И вдруг какой-то не то шорох, не то скрип заставил его испуганно очнуться.
Это сквозь застеклённое, с двойной рамой окно в комнату снова не то влетел, не то въехал на своих коньках Иван Ткаченко.
Егор обалдело заморгал.
А Ткаченко, как ни в чём не бывало, опять переставил костыли Егора от стула к окну, а потом сел на стул и сказал:
– Привет! Ну, что? Начнём тренировку?
Егор потрясённо молчал.
– Не понял, – сказал Ткаченко. – Я же тебе объяснял: это никакой не сон.

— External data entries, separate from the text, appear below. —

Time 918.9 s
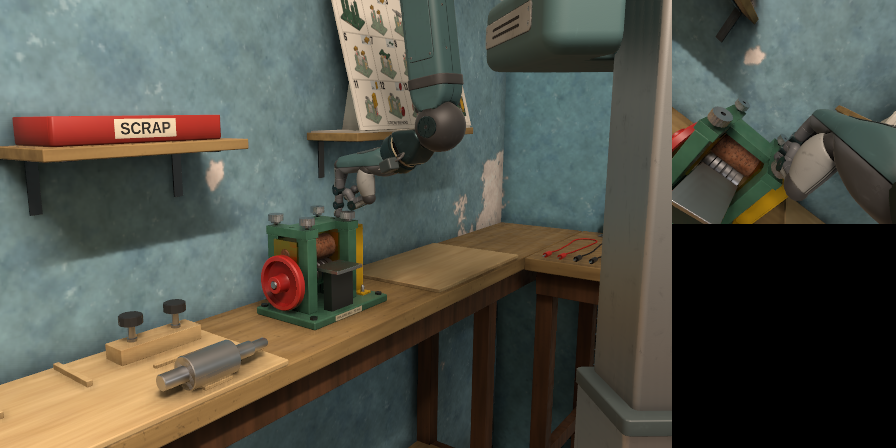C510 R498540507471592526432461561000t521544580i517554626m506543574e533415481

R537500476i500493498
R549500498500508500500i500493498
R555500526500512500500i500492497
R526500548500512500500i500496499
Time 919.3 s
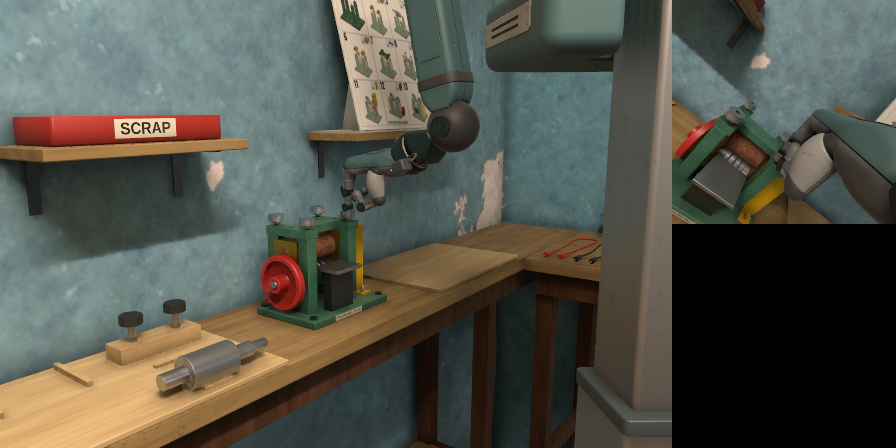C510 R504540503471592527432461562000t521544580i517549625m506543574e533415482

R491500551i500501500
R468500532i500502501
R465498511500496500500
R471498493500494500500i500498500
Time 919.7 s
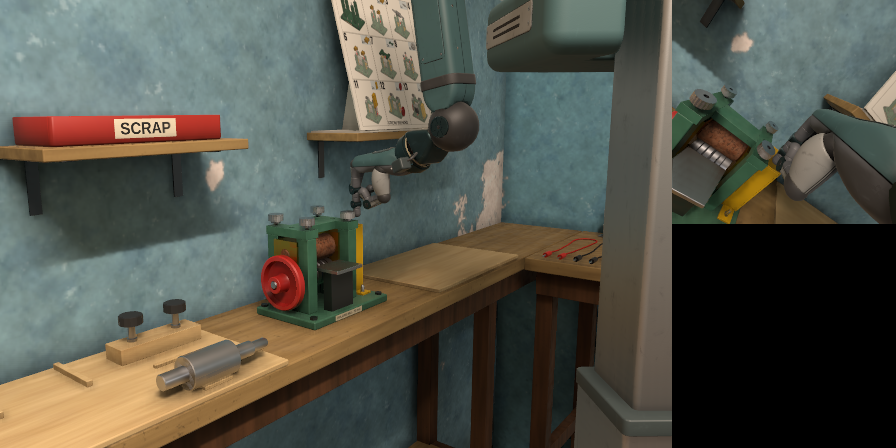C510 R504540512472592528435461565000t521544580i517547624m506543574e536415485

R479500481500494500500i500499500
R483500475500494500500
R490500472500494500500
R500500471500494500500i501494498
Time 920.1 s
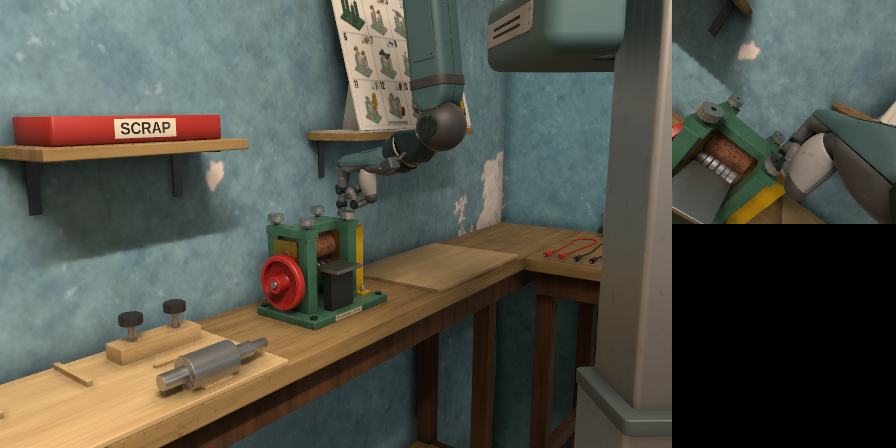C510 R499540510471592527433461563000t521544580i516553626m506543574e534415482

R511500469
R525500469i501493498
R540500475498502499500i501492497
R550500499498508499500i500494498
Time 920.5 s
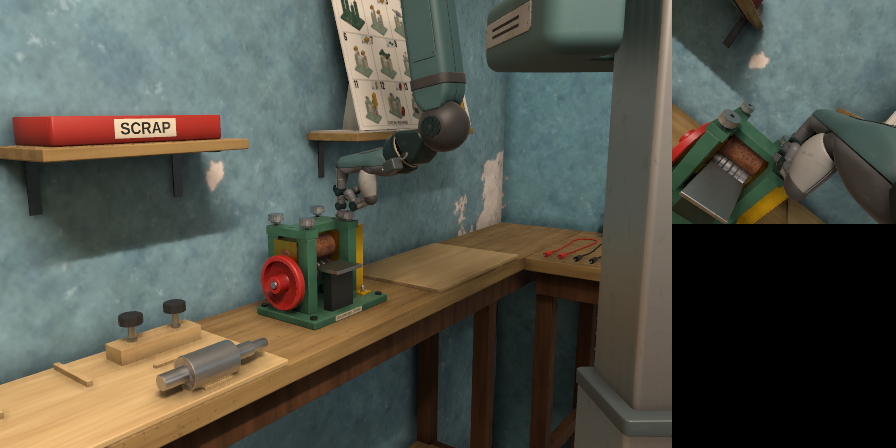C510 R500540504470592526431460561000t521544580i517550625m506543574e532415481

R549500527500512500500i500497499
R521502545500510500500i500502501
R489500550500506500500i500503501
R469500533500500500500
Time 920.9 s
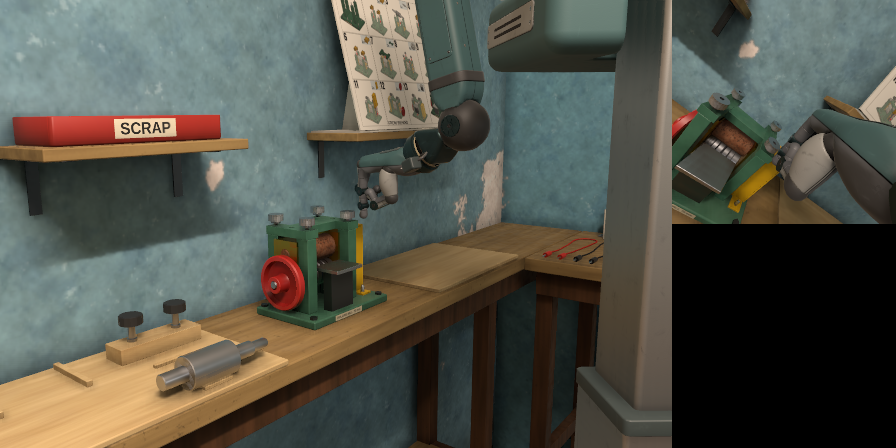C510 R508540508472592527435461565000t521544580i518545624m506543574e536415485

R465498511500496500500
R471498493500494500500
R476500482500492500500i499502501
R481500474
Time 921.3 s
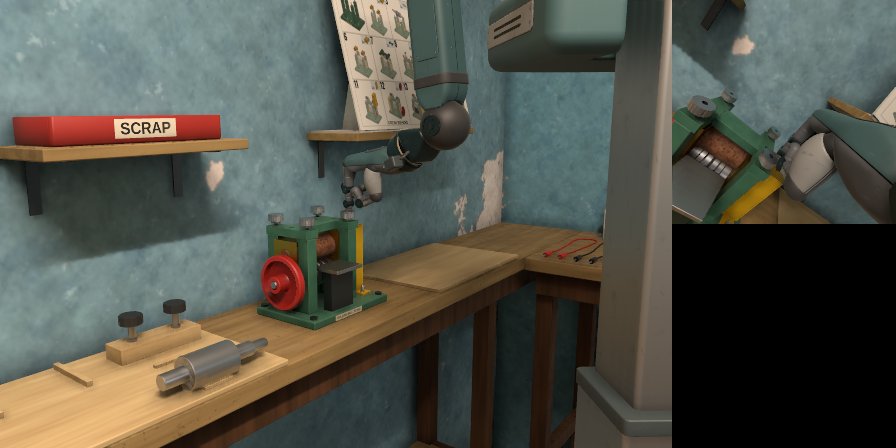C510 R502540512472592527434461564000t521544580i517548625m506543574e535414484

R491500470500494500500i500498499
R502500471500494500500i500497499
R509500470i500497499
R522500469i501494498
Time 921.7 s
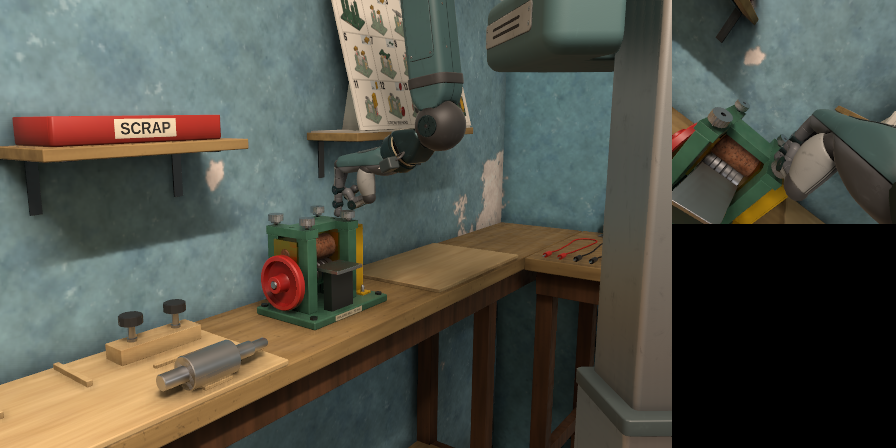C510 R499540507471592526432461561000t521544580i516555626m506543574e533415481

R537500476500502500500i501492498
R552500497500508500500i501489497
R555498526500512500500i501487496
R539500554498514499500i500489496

Ты хочешь играть в хоккей, так?
– Д-да… – запнувшись, произнёс Егор.
– Очень хочешь?
– Д-да…
– Больше всего на свете?
– Да…
– Громче! Не слышу.
– Но это… Витя спит…
– Не бойся. Он не услышит. Встань и скажи: больше всего в жизни я хочу играть в хоккей! Ну? Встаёшь? Или я ухожу. – И Ткаченко сделал движение в сторону окна.
– Нет! – испуганно выдохнул Егор. – Не уходите! Встаю.
И он действительно сел на постели, двумя руками взял свою мёртвую левую ногу и спустил её на пол вслед за правой ногой.
– Ну! – нетерпеливо сказал Иван Леонидович. – Вставай же!
Но костыли, передвинутые Ткаченко, были теперь далеко, у окна, и Егор протянул к ним руки.
– Мои костыли…
– Нет, костыли не нужны, – заявил Ткаченко. – Так вставай! Сам!
– Но я не могу…
– Что значит, не можешь? Если веришь – можешь! Мы же договорись: через боль, через кровь, через «не могу» верить и побеждать себя. Вставай! Ну!
Отжимаясь руками о край кровати, Егор стал осторожно подниматься, по привычке перенеся весь свой вес на здоровую правую ногу.
– Стоп! – категорически сказал Ткаченко. – Вес на обе ноги! Вот так! Да!
И Егор действительно встал на обе ноги.
– Вот видишь! – удовлетворённо сказал Ткаченко. – А теперь скажи: я буду играть в хоккей, потому что хочу этого больше всего на свете! Ну! Я слушаю.
– Я это… – неуверенно произнёс Егор и сглотнул, поражаясь тому, что стоит на обеих ногах. – Я буду играть в хоккей…
– Нет! – перебил Ткаченко. – Так ты никогда не будешь играть в хоккей. Ты же не веришь в то, что говоришь. Но сможешь играть, если скажешь это уверенно, как клятву. Ну, говори!
Егор оглянулся на спящего брата и сказал негромко:
– Да, я буду играть в хоккей, потому что…
– Нет! – рассердившись, снова перебил Ткаченко и даже встал. – Громче! Говори: клянусь, я буду играть в хоккей!..
И вдруг словно что-то проснулось в Егоре, словно выпрямилась какая-то пружина – он сказал твёрдо и даже ожесточённо:
– Да! Да, Иван Леонидович! Я буду играть в хоккей! Буду! Клянусь, я хочу этого больше всего на свете!
– Вот, это другое дело, – удовлетворённо улыбнулся Ткаченко. – Клятва принята. А теперь присядь. До пола присядь, не бойся, у тебя живые ноги.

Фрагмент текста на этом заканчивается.